Our view is compatible with theories of cognitive control that highlight the active
maintenance of goals in working memory (Miller and Cohen, 2001). However, we assume
that cognitive control and mental operations are internalized forms of overt actions
and recruit the same brain structures, rather than involving separated neural representations
and dedicated, modular processing (Diamond, 2000; Barkley, 2001; Cotterill, 2001;
Ito, 2008; Pezzulo, 2011).
We propose that the nesting of optimization processes is mainly realized in prefrontal
hierarchies and is functional to the achievement of goals at different time scales.
Compared to overt action, cognitive control optimizes at longer time scales, and requires
maintaining goal representation (priors) for a long time. It is thus not surprising
that cognitive control processes (and in our proposal, covert loops) mainly involve
high hierarchical levels. This creates a potential confound, suggesting that cognitive
control might also require dedicated neural resources or modularized processing.

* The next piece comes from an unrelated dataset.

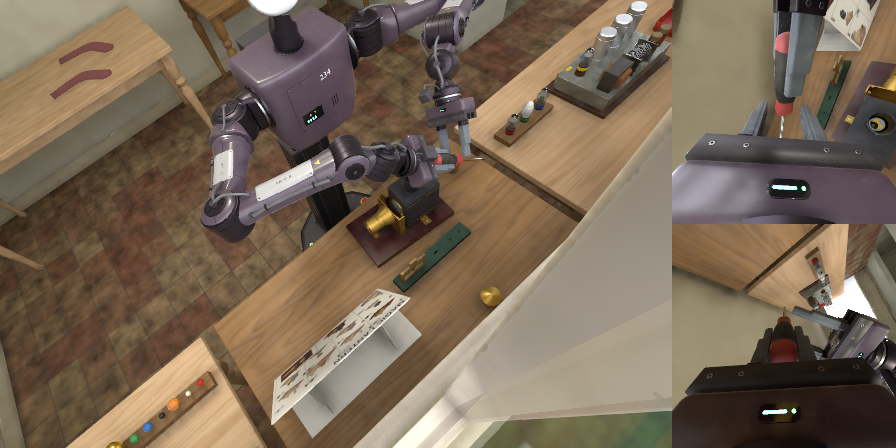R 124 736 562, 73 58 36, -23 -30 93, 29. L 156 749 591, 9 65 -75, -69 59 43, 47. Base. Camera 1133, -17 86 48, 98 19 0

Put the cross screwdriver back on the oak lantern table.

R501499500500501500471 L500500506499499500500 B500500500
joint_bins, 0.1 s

However,
our proposed architecture can be implemented within a homogeneous (cortical) hierarchy
performing free energy minimization; which ones of the hierarchical levels are recruited
to work covertly depends on task demands (say, abstract thought vs. the mental imagery
of rotating an object with the left hand).
Our view suggests that executive functions and forethought might have resulted from
an internalization of the process of predicting the consequences of actions, which
permitted to endogenously steer and control covert predictive loops. Partial support
for this view comes from the close relationships between the neural systems for motor
preparation and mental imagery (Cisek and Kalaska, 2010). Furthermore, in our proposal
cognitive control requires the coordination of overt and covert processes. Disruption
of this process might result in the execution of imagined actions, as it was reported
by Schwoebel et al. (2002) in the case of a patient with bilateral parietal lesions
who was unable to refrain from executing imagined (hand) movements.